With pending strikes threatening the upcoming fall semester, the California State University (CSU) system—much to the relief of administrators, students, and faculty alike—has reached a tentative four-year agreement the California Faculty Association (CFA), the group which represents some 23,000 professors and employees of the CSU system.

Highlights of the new contract—which will be implemented upon ratification by CFA members and the CSU Board of Trustees—include a call for no salary increases as well as changes to the evaluation and appointments process for three-year temporary faculty appointments.

“We all knew this wasn’t going to be a fight about [pay raises]. The money is just not there right now,” Lillian Taiz, president of CFA, told the Post.

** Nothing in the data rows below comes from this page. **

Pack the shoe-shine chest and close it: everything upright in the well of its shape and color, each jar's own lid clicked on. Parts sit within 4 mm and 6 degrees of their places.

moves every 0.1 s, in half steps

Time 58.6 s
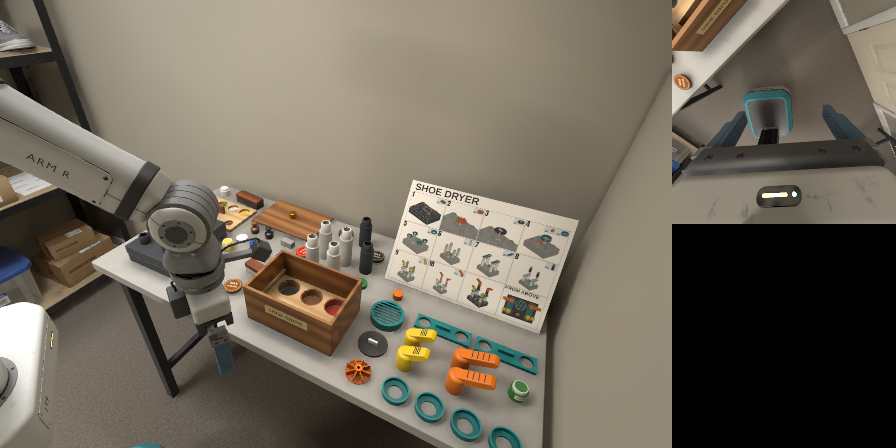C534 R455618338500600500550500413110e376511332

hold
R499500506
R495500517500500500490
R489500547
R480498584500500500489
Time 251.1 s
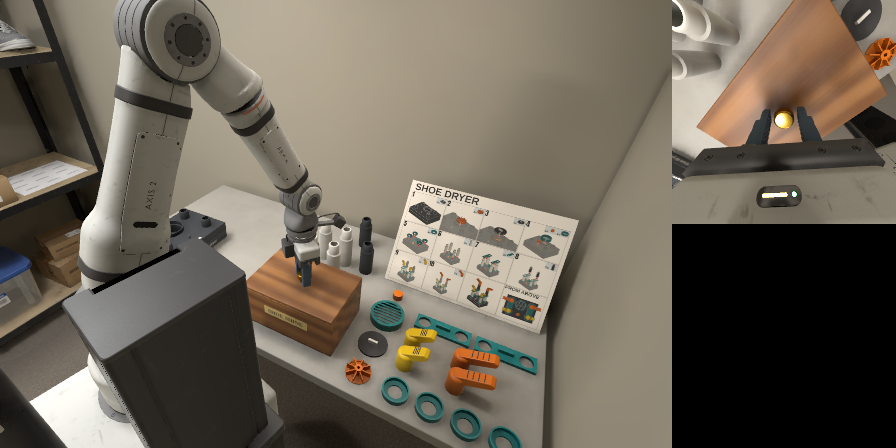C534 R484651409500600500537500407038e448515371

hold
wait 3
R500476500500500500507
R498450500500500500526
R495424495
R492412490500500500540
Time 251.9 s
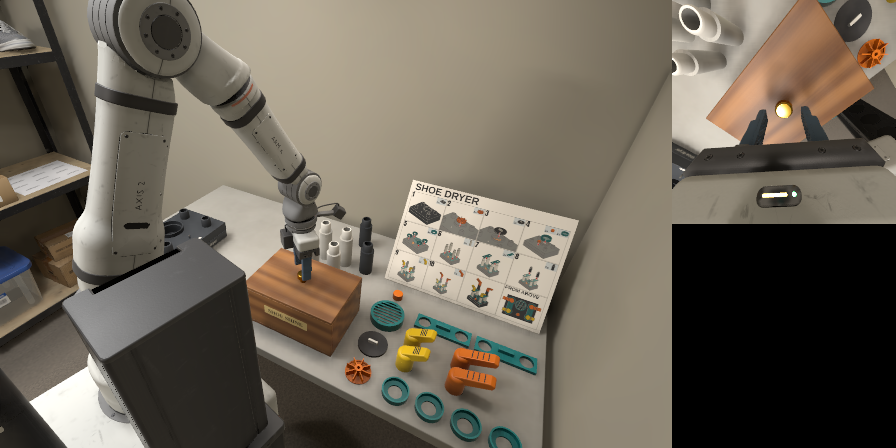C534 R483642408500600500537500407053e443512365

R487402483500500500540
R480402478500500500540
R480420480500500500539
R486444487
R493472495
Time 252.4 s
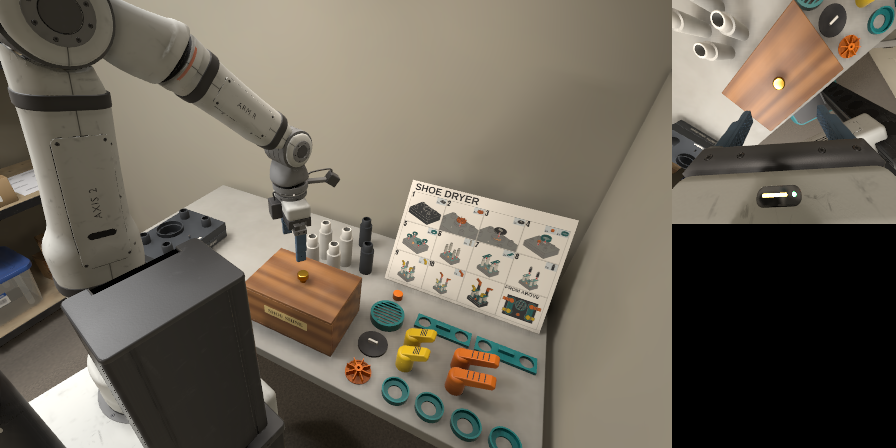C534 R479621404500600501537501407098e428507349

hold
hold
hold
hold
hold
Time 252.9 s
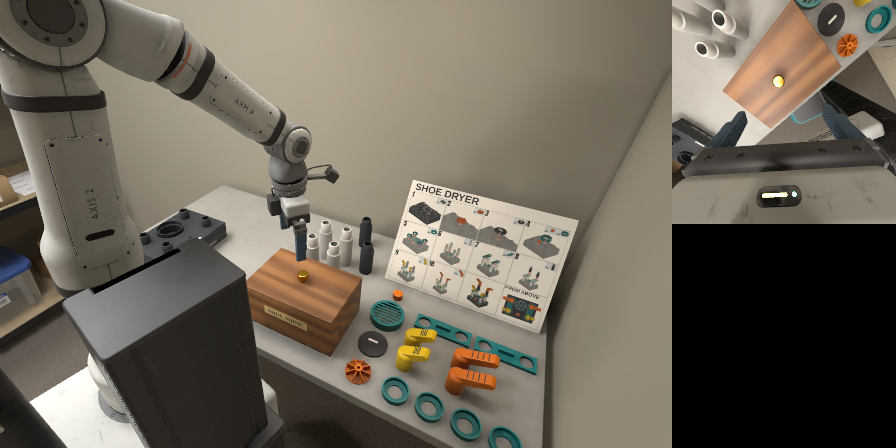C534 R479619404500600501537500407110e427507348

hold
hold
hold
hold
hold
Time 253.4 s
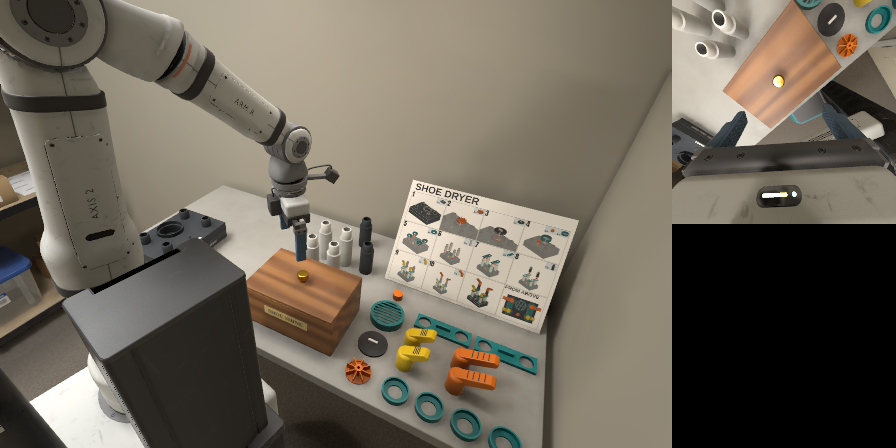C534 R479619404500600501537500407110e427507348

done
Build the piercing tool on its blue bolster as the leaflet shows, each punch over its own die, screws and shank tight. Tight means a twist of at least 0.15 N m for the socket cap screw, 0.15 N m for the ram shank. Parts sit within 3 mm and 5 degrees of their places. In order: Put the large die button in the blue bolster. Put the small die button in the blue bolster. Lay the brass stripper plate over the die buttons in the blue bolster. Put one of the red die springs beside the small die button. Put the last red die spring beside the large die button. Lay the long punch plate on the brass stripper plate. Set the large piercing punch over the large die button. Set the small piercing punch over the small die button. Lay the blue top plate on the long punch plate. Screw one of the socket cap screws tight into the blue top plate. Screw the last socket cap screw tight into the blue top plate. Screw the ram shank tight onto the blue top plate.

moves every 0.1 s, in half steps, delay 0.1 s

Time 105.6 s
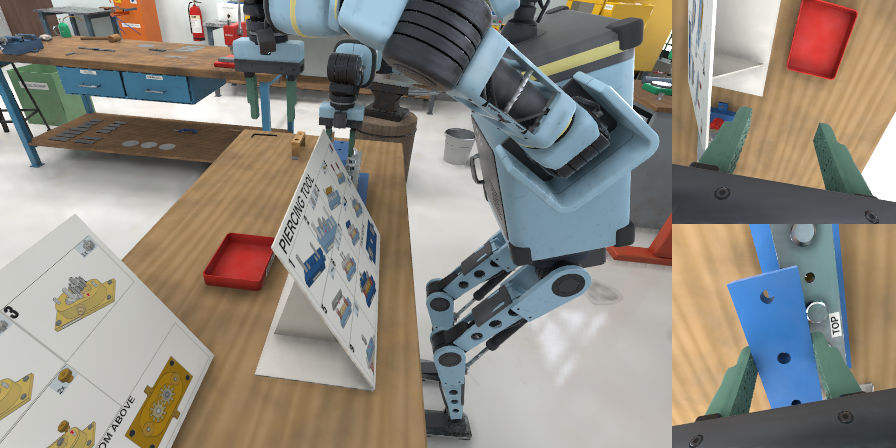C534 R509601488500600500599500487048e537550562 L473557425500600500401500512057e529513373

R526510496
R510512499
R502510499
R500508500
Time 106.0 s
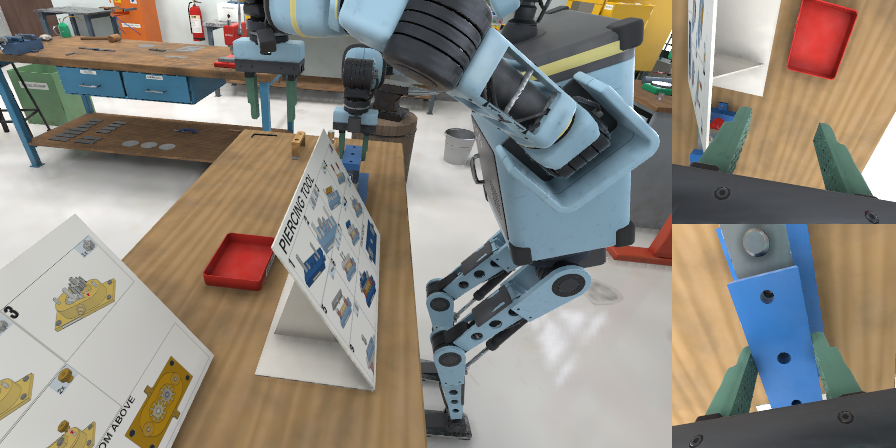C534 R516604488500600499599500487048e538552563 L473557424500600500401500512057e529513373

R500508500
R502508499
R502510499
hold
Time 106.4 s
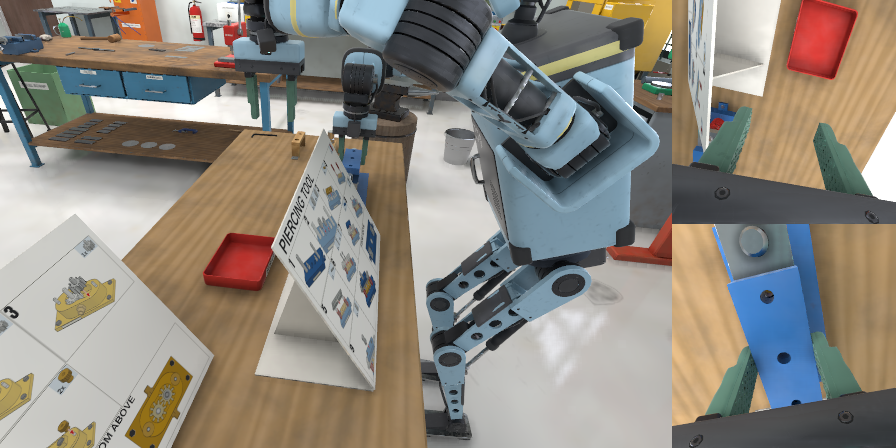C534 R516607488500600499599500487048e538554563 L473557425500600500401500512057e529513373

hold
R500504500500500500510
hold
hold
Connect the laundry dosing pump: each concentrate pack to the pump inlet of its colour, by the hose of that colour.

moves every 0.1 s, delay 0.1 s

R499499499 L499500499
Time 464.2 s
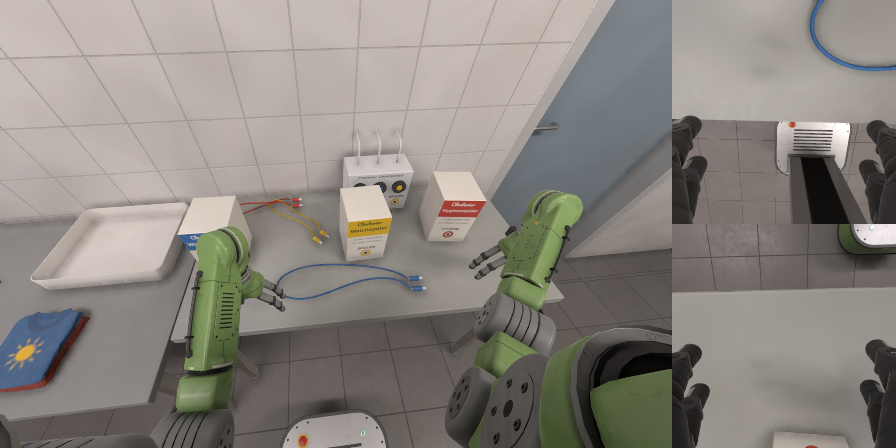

However, one of the largest victories for CFA was the “keep the public university public” clause that effectively fought off changes which make it easier to shift courses into Extended Education (“for-profit” courses), which require higher fees for students despite being cheaper to implement.

Other highlights of the tentative agreement include:

  • A limiting of the unilateral power of the Chancellor’s office.
  • The formation of a joint faculty-administration committee that will examine the effect of increased class sizes and workloads.
  • Preserve the three-year contract for lecturers.
  • Secured Faculty Early Retirement Program (FERP) for tenured counselors.
  • Librarians and counselors protected from work being added that cannot be completed in the 40-hour work week.
  • Maintained salary and benefits.
  • Equity pay, effectively halting the higher pay received by newer faculty members in contrast to those who have been at the CSU longer.

The agreement, reached last Friday and formally announced today, came with a joint statement by both groups:

The parties are hopeful that this agreement will allow the CSU community to shift its attention to critical matters related to increasing revenue to the state and to the CSU.

Hopefully, Taiz said, both groups can now get back to the business of the good work that is education. Until then, the CFA will continue to focus its efforts of generating revenue and supporting Proposition 30, Governor Jerry Brown’s tax initiative.

The formal portion of these talks began two years ago, with the CFA having major issues with now-retiring Chancellor Charles Reed’s proposed takeaways, including pushing more classes into Extended Education/Continuing Education while paying less salary-wise, limiting lecturer and summer employment rights, and refusing raises and equity for faculty.

Detractors called it privatizing public education while supporters called his measures necessary in the face of extreme economic struggle.

In November of last year, strikes at CSU East Bay and CSU Dominguez Hills drew thousands of supporters, thereby increasing the pressure on theCSU administration to return to the bargaining tables almost immediately. This proved just as inept, when a neutral mediator was unable to upend the deadlock between the CSU and the CFA. This prompted a dramatic strike vote, in which 95% of voters agreed to take part in rolling walkouts if concessions were unmet.

“I do think when faculty stated—quite clearly—that they were willing to put their bodies on the line, how can that not have an impact on the other side?” Taiz said. “And if you look at our requests, they were modest. Our proposal was modest.”

The looming strike was frightening for a multitude of reasons, though the largest fear resided in the students, who could have very well started the fall semester without teachers.

However, students can rest easy until June of 2014 when the contract’s terms are up.